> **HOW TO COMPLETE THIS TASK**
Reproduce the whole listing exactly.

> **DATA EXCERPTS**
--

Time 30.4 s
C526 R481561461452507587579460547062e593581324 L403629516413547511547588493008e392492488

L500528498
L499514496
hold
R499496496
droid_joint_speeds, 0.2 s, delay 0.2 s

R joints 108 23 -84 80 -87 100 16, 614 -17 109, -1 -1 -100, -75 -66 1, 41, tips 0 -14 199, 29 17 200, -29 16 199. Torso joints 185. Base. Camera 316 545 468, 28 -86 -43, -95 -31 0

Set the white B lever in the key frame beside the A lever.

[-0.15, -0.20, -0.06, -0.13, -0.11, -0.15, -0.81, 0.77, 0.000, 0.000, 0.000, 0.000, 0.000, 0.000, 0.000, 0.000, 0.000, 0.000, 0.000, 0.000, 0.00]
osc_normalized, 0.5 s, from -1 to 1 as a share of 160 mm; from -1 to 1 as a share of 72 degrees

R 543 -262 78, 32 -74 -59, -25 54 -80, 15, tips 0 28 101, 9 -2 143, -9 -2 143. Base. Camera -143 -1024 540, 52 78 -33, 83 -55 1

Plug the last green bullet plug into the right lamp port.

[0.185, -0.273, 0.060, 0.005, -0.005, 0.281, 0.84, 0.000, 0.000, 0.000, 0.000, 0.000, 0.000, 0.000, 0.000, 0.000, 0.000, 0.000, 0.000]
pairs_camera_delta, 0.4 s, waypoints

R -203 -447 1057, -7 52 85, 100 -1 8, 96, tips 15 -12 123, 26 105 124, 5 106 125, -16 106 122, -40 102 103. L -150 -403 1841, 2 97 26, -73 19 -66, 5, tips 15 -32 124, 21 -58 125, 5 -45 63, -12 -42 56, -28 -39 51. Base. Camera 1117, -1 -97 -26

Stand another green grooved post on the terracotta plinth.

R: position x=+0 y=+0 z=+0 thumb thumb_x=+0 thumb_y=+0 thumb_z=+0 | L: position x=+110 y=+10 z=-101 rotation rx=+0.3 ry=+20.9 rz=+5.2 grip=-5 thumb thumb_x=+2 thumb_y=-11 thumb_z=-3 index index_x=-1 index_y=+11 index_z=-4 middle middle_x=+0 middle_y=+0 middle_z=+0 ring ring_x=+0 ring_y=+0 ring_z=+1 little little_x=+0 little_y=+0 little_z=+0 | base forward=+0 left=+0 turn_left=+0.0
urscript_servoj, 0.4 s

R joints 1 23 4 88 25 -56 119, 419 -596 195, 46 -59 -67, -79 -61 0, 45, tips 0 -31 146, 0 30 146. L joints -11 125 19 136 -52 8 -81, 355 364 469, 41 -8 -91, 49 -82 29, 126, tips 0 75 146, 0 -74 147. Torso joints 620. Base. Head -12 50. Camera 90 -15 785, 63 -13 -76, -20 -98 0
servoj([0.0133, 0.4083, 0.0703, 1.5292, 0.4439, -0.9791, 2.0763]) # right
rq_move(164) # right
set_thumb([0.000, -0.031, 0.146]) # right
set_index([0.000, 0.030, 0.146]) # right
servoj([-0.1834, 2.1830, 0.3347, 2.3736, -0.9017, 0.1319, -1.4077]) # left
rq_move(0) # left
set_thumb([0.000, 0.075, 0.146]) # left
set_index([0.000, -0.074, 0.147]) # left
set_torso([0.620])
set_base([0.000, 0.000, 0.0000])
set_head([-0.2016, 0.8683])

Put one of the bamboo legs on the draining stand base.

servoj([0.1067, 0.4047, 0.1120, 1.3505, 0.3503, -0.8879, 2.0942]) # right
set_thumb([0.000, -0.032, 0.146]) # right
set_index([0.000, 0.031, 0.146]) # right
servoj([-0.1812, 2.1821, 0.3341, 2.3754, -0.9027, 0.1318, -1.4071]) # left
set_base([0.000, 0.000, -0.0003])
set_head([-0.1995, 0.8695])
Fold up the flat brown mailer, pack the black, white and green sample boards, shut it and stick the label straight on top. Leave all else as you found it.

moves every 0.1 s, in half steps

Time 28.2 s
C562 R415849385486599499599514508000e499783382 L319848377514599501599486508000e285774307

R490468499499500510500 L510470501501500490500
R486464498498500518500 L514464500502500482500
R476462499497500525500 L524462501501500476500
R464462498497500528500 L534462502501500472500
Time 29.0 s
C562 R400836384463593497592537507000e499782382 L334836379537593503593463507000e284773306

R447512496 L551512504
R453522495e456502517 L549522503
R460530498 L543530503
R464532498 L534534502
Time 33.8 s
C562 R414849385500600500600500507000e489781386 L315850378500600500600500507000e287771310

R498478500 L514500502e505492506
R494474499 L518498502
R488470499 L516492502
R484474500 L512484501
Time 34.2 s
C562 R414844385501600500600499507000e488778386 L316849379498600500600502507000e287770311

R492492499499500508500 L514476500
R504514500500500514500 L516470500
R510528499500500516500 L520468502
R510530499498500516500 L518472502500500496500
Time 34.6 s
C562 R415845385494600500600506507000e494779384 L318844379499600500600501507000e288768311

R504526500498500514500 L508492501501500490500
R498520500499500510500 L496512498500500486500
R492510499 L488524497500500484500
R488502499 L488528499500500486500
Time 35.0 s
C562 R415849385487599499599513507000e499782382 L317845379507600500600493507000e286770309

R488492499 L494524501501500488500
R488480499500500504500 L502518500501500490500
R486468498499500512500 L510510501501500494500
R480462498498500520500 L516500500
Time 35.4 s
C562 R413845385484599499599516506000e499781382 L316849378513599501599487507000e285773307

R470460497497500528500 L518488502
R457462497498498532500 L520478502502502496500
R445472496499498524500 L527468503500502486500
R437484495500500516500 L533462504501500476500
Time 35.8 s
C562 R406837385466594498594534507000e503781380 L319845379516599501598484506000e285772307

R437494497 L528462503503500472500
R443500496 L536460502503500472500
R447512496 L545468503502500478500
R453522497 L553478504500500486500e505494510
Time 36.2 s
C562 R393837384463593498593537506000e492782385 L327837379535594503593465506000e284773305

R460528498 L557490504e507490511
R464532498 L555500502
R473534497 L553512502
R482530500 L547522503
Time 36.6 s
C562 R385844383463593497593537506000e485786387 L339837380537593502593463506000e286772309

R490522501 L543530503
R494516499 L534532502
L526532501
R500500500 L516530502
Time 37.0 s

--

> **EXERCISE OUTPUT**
Time 30.4 s
C526 R481561461452507587579460547062e593581324 L403629516413547511547588493008e392492488

L500528498
L499514496
hold
R499496496
droid_joint_speeds, 0.2 s, delay 0.2 s

R joints 108 23 -84 80 -87 100 16, 614 -17 109, -1 -1 -100, -75 -66 1, 41, tips 0 -14 199, 29 17 200, -29 16 199. Torso joints 185. Base. Camera 316 545 468, 28 -86 -43, -95 -31 0

Set the white B lever in the key frame beside the A lever.

[-0.15, -0.20, -0.06, -0.13, -0.11, -0.15, -0.81, 0.77, 0.000, 0.000, 0.000, 0.000, 0.000, 0.000, 0.000, 0.000, 0.000, 0.000, 0.000, 0.000, 0.00]
osc_normalized, 0.5 s, from -1 to 1 as a share of 160 mm; from -1 to 1 as a share of 72 degrees

R 543 -262 78, 32 -74 -59, -25 54 -80, 15, tips 0 28 101, 9 -2 143, -9 -2 143. Base. Camera -143 -1024 540, 52 78 -33, 83 -55 1

Plug the last green bullet plug into the right lamp port.

[0.185, -0.273, 0.060, 0.005, -0.005, 0.281, 0.84, 0.000, 0.000, 0.000, 0.000, 0.000, 0.000, 0.000, 0.000, 0.000, 0.000, 0.000, 0.000]
pairs_camera_delta, 0.4 s, waypoints

R -203 -447 1057, -7 52 85, 100 -1 8, 96, tips 15 -12 123, 26 105 124, 5 106 125, -16 106 122, -40 102 103. L -150 -403 1841, 2 97 26, -73 19 -66, 5, tips 15 -32 124, 21 -58 125, 5 -45 63, -12 -42 56, -28 -39 51. Base. Camera 1117, -1 -97 -26

Stand another green grooved post on the terracotta plinth.

R: position x=+0 y=+0 z=+0 thumb thumb_x=+0 thumb_y=+0 thumb_z=+0 | L: position x=+110 y=+10 z=-101 rotation rx=+0.3 ry=+20.9 rz=+5.2 grip=-5 thumb thumb_x=+2 thumb_y=-11 thumb_z=-3 index index_x=-1 index_y=+11 index_z=-4 middle middle_x=+0 middle_y=+0 middle_z=+0 ring ring_x=+0 ring_y=+0 ring_z=+1 little little_x=+0 little_y=+0 little_z=+0 | base forward=+0 left=+0 turn_left=+0.0
urscript_servoj, 0.4 s

R joints 1 23 4 88 25 -56 119, 419 -596 195, 46 -59 -67, -79 -61 0, 45, tips 0 -31 146, 0 30 146. L joints -11 125 19 136 -52 8 -81, 355 364 469, 41 -8 -91, 49 -82 29, 126, tips 0 75 146, 0 -74 147. Torso joints 620. Base. Head -12 50. Camera 90 -15 785, 63 -13 -76, -20 -98 0
servoj([0.0133, 0.4083, 0.0703, 1.5292, 0.4439, -0.9791, 2.0763]) # right
rq_move(164) # right
set_thumb([0.000, -0.031, 0.146]) # right
set_index([0.000, 0.030, 0.146]) # right
servoj([-0.1834, 2.1830, 0.3347, 2.3736, -0.9017, 0.1319, -1.4077]) # left
rq_move(0) # left
set_thumb([0.000, 0.075, 0.146]) # left
set_index([0.000, -0.074, 0.147]) # left
set_torso([0.620])
set_base([0.000, 0.000, 0.0000])
set_head([-0.2016, 0.8683])

Put one of the bamboo legs on the draining stand base.

servoj([0.1067, 0.4047, 0.1120, 1.3505, 0.3503, -0.8879, 2.0942]) # right
set_thumb([0.000, -0.032, 0.146]) # right
set_index([0.000, 0.031, 0.146]) # right
servoj([-0.1812, 2.1821, 0.3341, 2.3754, -0.9027, 0.1318, -1.4071]) # left
set_base([0.000, 0.000, -0.0003])
set_head([-0.1995, 0.8695])
Fold up the flat brown mailer, pack the black, white and green sample boards, shut it and stick the label straight on top. Leave all else as you found it.

moves every 0.1 s, in half steps

Time 28.2 s
C562 R415849385486599499599514508000e499783382 L319848377514599501599486508000e285774307

R490468499499500510500 L510470501501500490500
R486464498498500518500 L514464500502500482500
R476462499497500525500 L524462501501500476500
R464462498497500528500 L534462502501500472500
Time 29.0 s
C562 R400836384463593497592537507000e499782382 L334836379537593503593463507000e284773306

R447512496 L551512504
R453522495e456502517 L549522503
R460530498 L543530503
R464532498 L534534502
Time 33.8 s
C562 R414849385500600500600500507000e489781386 L315850378500600500600500507000e287771310

R498478500 L514500502e505492506
R494474499 L518498502
R488470499 L516492502
R484474500 L512484501
Time 34.2 s
C562 R414844385501600500600499507000e488778386 L316849379498600500600502507000e287770311

R492492499499500508500 L514476500
R504514500500500514500 L516470500
R510528499500500516500 L520468502
R510530499498500516500 L518472502500500496500
Time 34.6 s
C562 R415845385494600500600506507000e494779384 L318844379499600500600501507000e288768311

R504526500498500514500 L508492501501500490500
R498520500499500510500 L496512498500500486500
R492510499 L488524497500500484500
R488502499 L488528499500500486500
Time 35.0 s
C562 R415849385487599499599513507000e499782382 L317845379507600500600493507000e286770309

R488492499 L494524501501500488500
R488480499500500504500 L502518500501500490500
R486468498499500512500 L510510501501500494500
R480462498498500520500 L516500500
Time 35.4 s
C562 R413845385484599499599516506000e499781382 L316849378513599501599487507000e285773307

R470460497497500528500 L518488502
R457462497498498532500 L520478502502502496500
R445472496499498524500 L527468503500502486500
R437484495500500516500 L533462504501500476500
Time 35.8 s
C562 R406837385466594498594534507000e503781380 L319845379516599501598484506000e285772307

R437494497 L528462503503500472500
R443500496 L536460502503500472500
R447512496 L545468503502500478500
R453522497 L553478504500500486500e505494510
Time 36.2 s
C562 R393837384463593498593537506000e492782385 L327837379535594503593465506000e284773305

R460528498 L557490504e507490511
R464532498 L555500502
R473534497 L553512502
R482530500 L547522503
Time 36.6 s
C562 R385844383463593497593537506000e485786387 L339837380537593502593463506000e286772309

R490522501 L543530503
R494516499 L534532502
L526532501
R500500500 L516530502
Time 37.0 s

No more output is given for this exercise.